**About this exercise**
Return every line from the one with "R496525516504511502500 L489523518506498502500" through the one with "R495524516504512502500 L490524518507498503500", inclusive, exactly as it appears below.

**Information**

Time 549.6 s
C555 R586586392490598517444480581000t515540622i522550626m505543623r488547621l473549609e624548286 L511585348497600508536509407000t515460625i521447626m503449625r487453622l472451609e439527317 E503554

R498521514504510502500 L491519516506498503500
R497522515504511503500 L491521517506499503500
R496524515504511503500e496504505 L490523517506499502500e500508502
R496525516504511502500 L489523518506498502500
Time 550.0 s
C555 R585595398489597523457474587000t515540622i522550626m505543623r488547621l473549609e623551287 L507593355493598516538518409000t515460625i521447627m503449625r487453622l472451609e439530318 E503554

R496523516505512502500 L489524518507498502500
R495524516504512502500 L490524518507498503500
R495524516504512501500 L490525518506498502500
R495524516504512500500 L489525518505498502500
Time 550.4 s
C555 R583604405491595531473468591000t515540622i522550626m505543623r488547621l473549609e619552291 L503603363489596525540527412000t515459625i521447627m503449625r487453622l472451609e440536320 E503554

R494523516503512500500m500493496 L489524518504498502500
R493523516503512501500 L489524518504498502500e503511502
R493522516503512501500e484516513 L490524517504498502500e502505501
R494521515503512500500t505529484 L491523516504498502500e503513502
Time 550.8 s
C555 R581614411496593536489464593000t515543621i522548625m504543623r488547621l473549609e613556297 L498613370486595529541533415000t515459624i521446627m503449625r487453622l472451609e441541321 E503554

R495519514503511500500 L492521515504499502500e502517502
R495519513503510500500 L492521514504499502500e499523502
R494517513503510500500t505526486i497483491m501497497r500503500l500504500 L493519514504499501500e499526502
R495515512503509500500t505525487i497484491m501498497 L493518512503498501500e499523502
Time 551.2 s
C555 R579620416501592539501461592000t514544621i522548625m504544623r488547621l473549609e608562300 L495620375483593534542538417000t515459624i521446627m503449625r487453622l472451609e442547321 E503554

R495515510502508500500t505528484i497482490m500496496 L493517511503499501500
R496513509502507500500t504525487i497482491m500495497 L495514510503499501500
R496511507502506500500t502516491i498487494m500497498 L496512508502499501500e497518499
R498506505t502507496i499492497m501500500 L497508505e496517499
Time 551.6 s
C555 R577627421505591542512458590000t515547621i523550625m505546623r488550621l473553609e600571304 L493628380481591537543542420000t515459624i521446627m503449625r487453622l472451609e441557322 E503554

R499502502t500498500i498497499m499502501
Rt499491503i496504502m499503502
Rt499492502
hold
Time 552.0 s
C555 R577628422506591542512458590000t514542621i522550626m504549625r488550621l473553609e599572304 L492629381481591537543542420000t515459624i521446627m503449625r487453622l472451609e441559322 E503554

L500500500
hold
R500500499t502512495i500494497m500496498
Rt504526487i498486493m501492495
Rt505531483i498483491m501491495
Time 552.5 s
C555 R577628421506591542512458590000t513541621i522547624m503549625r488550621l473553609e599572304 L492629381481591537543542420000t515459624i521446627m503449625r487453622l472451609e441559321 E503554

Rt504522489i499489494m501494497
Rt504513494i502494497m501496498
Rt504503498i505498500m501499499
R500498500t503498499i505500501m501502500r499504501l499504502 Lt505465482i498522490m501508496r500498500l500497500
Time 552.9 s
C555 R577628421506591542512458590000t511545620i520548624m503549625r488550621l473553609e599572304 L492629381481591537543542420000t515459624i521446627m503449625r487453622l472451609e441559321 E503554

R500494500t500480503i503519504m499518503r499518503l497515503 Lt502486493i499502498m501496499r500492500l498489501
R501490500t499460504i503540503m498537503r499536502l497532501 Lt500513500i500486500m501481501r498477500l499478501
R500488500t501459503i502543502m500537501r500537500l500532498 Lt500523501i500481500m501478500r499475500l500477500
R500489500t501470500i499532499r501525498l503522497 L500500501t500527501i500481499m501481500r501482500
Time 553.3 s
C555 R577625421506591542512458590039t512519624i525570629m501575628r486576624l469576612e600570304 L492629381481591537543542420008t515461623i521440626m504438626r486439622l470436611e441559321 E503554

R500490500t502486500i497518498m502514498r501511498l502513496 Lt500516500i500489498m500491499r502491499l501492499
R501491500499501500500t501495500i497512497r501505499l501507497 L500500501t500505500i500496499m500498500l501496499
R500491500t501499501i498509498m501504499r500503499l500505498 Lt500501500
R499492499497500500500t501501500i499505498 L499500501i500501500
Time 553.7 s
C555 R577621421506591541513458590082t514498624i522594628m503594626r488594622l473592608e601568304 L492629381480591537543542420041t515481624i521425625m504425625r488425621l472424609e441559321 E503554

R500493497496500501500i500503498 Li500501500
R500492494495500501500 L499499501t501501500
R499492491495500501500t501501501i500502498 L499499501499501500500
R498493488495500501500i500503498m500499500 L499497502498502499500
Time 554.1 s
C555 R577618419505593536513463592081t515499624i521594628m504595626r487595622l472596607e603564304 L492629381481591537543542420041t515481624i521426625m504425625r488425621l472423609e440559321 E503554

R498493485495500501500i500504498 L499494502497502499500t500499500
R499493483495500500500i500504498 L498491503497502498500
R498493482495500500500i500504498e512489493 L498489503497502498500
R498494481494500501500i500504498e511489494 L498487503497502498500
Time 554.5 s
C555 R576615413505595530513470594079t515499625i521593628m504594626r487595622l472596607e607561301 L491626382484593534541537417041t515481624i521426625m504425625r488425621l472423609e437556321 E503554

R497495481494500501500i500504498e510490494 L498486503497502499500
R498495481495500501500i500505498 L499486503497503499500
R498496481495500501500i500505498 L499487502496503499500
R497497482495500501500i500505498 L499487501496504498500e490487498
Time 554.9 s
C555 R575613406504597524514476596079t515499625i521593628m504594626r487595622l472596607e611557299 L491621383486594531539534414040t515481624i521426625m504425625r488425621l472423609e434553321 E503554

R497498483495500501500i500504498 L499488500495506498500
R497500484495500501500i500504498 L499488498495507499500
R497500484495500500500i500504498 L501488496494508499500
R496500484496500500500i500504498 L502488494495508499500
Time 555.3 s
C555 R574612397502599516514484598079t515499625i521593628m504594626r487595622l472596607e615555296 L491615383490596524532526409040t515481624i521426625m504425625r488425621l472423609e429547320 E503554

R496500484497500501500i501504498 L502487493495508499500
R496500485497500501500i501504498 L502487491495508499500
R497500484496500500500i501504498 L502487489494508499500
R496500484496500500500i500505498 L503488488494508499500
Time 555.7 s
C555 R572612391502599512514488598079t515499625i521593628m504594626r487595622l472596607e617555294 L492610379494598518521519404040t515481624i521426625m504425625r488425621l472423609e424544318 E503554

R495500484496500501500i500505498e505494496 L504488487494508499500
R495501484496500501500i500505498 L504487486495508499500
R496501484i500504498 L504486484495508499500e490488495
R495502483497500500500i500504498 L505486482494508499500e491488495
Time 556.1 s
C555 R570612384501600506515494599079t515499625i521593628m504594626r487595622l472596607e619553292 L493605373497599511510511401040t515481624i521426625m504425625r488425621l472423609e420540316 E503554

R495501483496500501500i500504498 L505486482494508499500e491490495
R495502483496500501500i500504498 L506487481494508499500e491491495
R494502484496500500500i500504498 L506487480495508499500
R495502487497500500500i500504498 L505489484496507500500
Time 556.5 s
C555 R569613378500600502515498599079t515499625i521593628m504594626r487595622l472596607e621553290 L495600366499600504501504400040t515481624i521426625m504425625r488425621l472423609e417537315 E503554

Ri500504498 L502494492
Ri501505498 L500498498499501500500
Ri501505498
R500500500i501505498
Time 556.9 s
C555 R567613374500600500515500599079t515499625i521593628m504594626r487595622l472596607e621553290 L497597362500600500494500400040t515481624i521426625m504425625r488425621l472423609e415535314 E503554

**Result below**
R496525516504511502500 L489523518506498502500
Time 550.0 s
C555 R585595398489597523457474587000t515540622i522550626m505543623r488547621l473549609e623551287 L507593355493598516538518409000t515460625i521447627m503449625r487453622l472451609e439530318 E503554

R496523516505512502500 L489524518507498502500
R495524516504512502500 L490524518507498503500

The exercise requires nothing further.